Public API from javax.faces.*:

Flow Runtime representation of a Faces Flow.
@FlowScoped CDI scope that associates the bean to be in the scope of the specified Flow.
Section 15

Java Transaction API 1.2

JSR-344

The Java Transaction API enables distributed transactions across multiple X/Open XA resources such as databases and message queues in a Java application. The API defines a high-level interface, annotation, and scope to demarcate transaction boundaries in an application.

The UserTransaction interface enables the application to control transaction boundaries programmatically by explicitly starting and committing or rolling back a transaction.

@Inject UserTransaction ut;
ut.begin();
…
ut.commit();

ut.rollback() can be called to rollback the transaction.

JTA 1.2 introduces the @javax.transaction.Transactional annotation that enables one to declaratively control transaction boundaries on POJOs. This annotation can be specified at both the class and method level, where method-level annotations override those at the class level.

@Transactional
class MyBean {
    . . .
}

All methods of this bean are executed in a transaction managed by the container.

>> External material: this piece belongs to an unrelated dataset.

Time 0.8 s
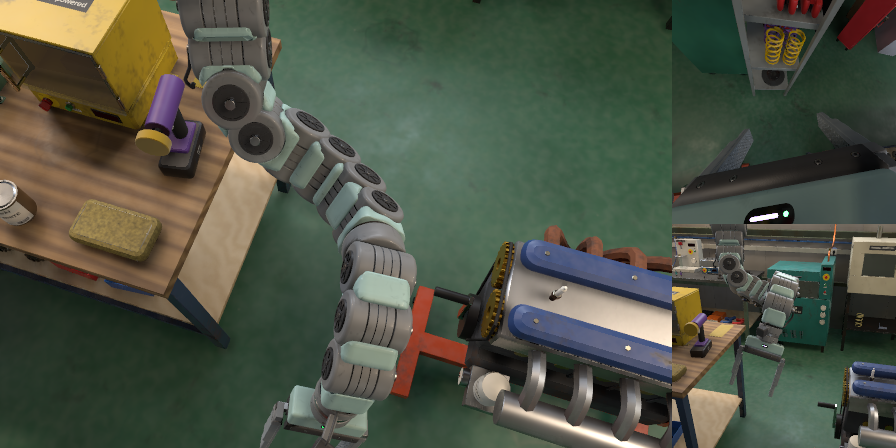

This support is provided via an implementation of CDI interceptors that conduct the necessary suspending, resuming, etc.

JTA 1.2 also introduces a new CDI scope @TransactionScoped. This scope defines a bean instance whose lifecycle is scoped to the currently active JTA transaction.

Public API from javax.transaction.*:

UserTransaction Allows an application to explicitly manage application boundaries
@Transactional Annotation that provides the application the ability to declaratively control transaction boundaries on CDI-managed beans, as well as classes defined as managed beans.
@TransactionScoped Annotation that specifies a standard CDI scope to define bean instances whose lifecycle is scoped to the currently active JTA transaction.